Esto es otra de las consecuencias del desinterés de la población por su ciudad. Una sociedad que se siente preocupada por el devenir de su ciudad, por su mejora, por su evolución hacia un modelo de calidad, jamás se plantearía vivir en un “cocoon” que le hace impermeable a los acontecimientos diarios, que la separa del resto del organismo complejo, integral, diverso, estructurado, que es la ciudad.

Pero volvamos a retomar la reflexión acerca del Centro Histórico. Vivir en el Centro es, sin ningún lugar a dudas, un lujo. Se me ocurre que abrir las ventanas de tu casa y contemplar la fachada del Teatro Degollado, o del Palacio de Gobierno, o del Hospicio Cabañas, es tanto o más hermoso que abrirlas y contemplar la primera línea del mar. A través de las ventanas de un departamento en el Centro Histórico, tu vida se impregna de 400 años de historia, de multitud de acontecimientos que tuvieron lugar junto a los ancianos muros, evocando generaciones de ciudadanos que formaron parte de esas calles y plazas, y en definitiva, de las muchas Guadalajaras que están en esta ciudad. De ningún modo puede alguien sentir indolencia o desidia ante semejante tesoro.

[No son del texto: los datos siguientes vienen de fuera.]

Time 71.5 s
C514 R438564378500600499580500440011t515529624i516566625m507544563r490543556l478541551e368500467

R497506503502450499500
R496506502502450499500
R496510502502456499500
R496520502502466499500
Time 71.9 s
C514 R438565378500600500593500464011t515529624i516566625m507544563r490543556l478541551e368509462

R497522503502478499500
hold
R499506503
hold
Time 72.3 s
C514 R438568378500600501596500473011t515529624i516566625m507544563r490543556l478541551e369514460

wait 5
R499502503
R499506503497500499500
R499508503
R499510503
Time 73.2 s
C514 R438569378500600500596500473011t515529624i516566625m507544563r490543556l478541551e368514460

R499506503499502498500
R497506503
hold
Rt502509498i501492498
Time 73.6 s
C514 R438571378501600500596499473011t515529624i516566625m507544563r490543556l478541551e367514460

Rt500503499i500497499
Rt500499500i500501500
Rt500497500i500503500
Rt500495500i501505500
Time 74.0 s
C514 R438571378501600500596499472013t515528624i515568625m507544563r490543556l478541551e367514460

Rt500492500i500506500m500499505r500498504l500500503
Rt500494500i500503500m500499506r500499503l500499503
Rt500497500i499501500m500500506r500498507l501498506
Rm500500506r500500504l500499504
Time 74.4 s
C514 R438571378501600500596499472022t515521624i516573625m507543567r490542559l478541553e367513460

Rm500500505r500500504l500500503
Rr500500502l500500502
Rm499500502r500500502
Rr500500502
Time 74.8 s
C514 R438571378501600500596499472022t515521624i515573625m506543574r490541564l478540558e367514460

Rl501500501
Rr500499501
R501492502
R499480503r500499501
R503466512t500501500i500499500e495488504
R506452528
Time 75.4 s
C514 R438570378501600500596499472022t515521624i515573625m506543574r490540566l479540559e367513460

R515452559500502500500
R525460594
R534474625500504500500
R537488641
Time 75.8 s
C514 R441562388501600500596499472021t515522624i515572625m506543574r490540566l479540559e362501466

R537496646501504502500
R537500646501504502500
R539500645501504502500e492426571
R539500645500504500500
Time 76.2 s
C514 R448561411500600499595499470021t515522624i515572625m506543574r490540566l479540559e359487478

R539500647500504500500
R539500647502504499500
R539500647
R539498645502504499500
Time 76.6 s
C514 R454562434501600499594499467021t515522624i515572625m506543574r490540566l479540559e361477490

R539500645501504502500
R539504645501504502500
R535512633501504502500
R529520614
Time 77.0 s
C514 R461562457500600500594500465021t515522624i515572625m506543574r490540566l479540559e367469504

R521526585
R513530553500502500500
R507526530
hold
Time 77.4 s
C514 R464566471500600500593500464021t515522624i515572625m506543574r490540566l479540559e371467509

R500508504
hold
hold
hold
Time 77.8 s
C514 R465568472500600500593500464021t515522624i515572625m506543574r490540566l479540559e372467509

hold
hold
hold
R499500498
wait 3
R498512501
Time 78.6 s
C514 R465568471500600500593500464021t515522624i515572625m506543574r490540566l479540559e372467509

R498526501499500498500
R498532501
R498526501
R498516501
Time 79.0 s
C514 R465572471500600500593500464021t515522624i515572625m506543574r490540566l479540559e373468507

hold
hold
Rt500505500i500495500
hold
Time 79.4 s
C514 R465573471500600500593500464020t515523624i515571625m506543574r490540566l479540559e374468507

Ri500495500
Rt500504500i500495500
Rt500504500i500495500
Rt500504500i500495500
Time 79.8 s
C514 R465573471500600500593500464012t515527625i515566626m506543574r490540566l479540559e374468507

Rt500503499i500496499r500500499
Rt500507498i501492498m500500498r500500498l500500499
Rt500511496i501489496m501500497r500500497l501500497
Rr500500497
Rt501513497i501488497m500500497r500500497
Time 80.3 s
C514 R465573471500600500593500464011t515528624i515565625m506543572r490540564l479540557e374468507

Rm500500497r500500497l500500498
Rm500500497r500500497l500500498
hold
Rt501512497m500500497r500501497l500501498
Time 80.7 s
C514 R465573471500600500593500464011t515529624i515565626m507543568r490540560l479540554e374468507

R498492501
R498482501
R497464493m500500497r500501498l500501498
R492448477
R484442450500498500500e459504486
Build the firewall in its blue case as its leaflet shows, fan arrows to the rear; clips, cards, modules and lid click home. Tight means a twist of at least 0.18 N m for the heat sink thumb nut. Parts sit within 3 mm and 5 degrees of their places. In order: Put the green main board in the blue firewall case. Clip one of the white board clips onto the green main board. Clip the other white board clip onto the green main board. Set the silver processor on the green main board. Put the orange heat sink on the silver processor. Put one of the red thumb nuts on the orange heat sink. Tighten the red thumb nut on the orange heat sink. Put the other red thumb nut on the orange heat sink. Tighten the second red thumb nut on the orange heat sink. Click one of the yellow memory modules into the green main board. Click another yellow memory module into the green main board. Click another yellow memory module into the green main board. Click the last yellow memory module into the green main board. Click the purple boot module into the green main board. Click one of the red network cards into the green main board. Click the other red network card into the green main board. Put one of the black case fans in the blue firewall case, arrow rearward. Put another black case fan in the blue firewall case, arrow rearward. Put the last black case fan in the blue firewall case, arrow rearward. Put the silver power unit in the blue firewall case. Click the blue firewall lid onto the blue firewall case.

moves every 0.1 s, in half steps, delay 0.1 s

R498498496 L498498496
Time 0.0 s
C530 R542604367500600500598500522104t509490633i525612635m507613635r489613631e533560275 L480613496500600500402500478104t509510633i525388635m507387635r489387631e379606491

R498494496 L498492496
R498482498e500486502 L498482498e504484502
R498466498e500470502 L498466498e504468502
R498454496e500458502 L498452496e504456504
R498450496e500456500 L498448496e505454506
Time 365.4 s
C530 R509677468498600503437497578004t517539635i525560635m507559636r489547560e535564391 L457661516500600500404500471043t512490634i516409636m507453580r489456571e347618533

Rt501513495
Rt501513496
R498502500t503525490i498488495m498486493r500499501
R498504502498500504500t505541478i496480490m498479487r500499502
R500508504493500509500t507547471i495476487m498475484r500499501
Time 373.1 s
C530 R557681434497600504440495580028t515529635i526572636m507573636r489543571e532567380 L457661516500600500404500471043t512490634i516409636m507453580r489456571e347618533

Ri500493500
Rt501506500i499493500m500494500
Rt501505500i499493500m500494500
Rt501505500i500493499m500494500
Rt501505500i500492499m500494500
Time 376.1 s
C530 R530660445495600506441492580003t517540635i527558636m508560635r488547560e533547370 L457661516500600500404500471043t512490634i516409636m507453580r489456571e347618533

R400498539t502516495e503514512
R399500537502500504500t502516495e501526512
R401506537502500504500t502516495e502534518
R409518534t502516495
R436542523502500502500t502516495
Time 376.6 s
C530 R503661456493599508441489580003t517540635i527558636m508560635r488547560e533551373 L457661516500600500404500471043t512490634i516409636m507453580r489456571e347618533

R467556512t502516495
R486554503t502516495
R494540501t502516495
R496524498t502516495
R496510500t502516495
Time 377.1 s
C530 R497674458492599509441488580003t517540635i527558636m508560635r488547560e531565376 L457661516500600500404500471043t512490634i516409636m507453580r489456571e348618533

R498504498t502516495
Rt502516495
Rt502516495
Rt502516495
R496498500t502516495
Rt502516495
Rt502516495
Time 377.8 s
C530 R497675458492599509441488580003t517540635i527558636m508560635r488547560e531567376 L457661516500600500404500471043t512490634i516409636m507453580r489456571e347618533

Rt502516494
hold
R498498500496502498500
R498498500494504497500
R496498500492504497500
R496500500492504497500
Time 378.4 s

Me embarga una profunda tristeza cuando me dan pruebas de que los tapatíos no aman suficientemente a su ciudad. Amar la ciudad de uno es amarse a sí mismo. Es amar todo cuanto somos y hemos sido, amar nuestro pasado, nuestro presente y, por supuesto, nuestro futuro. Cuando se ama, se cuida, se protege, se mima. La ciudad es una amante que nunca te defrauda, que te es fiel, que te acoge en todos y cada uno de los momentos de tu vida, estés triste o contento, que espera pacientemente durante la noche callada que vuelvas a sus brazos cuando amanezca.